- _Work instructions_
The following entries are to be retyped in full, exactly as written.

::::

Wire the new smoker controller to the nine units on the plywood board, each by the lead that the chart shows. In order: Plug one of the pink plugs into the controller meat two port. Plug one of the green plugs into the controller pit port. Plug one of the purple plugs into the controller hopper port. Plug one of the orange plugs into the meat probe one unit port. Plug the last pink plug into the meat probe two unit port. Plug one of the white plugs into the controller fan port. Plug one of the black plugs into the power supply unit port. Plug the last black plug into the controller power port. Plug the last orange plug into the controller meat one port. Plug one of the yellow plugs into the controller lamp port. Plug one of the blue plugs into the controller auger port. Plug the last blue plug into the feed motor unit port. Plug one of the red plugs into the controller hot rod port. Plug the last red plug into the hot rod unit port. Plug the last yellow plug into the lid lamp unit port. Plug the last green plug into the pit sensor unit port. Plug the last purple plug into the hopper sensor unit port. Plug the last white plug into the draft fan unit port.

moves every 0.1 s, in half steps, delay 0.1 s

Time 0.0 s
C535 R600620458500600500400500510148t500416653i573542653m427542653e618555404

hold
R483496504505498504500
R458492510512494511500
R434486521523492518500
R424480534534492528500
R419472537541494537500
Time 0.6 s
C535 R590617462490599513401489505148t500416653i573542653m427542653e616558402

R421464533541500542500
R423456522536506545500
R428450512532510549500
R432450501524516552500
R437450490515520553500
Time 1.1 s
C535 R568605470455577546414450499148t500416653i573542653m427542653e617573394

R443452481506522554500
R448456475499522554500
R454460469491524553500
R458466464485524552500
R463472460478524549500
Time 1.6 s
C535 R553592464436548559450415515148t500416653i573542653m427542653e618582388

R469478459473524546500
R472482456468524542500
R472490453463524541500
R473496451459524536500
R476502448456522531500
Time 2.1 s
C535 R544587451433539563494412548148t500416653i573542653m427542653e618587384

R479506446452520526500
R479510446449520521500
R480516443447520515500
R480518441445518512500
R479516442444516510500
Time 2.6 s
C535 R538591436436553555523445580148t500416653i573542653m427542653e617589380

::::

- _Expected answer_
Wire the new smoker controller to the nine units on the plywood board, each by the lead that the chart shows. In order: Plug one of the pink plugs into the controller meat two port. Plug one of the green plugs into the controller pit port. Plug one of the purple plugs into the controller hopper port. Plug one of the orange plugs into the meat probe one unit port. Plug the last pink plug into the meat probe two unit port. Plug one of the white plugs into the controller fan port. Plug one of the black plugs into the power supply unit port. Plug the last black plug into the controller power port. Plug the last orange plug into the controller meat one port. Plug one of the yellow plugs into the controller lamp port. Plug one of the blue plugs into the controller auger port. Plug the last blue plug into the feed motor unit port. Plug one of the red plugs into the controller hot rod port. Plug the last red plug into the hot rod unit port. Plug the last yellow plug into the lid lamp unit port. Plug the last green plug into the pit sensor unit port. Plug the last purple plug into the hopper sensor unit port. Plug the last white plug into the draft fan unit port.

moves every 0.1 s, in half steps, delay 0.1 s

Time 0.0 s
C535 R600620458500600500400500510148t500416653i573542653m427542653e618555404

hold
R483496504505498504500
R458492510512494511500
R434486521523492518500
R424480534534492528500
R419472537541494537500
Time 0.6 s
C535 R590617462490599513401489505148t500416653i573542653m427542653e616558402

R421464533541500542500
R423456522536506545500
R428450512532510549500
R432450501524516552500
R437450490515520553500
Time 1.1 s
C535 R568605470455577546414450499148t500416653i573542653m427542653e617573394

R443452481506522554500
R448456475499522554500
R454460469491524553500
R458466464485524552500
R463472460478524549500
Time 1.6 s
C535 R553592464436548559450415515148t500416653i573542653m427542653e618582388

R469478459473524546500
R472482456468524542500
R472490453463524541500
R473496451459524536500
R476502448456522531500
Time 2.1 s
C535 R544587451433539563494412548148t500416653i573542653m427542653e618587384

R479506446452520526500
R479510446449520521500
R480516443447520515500
R480518441445518512500
R479516442444516510500
Time 2.6 s
C535 R538591436436553555523445580148t500416653i573542653m427542653e617589380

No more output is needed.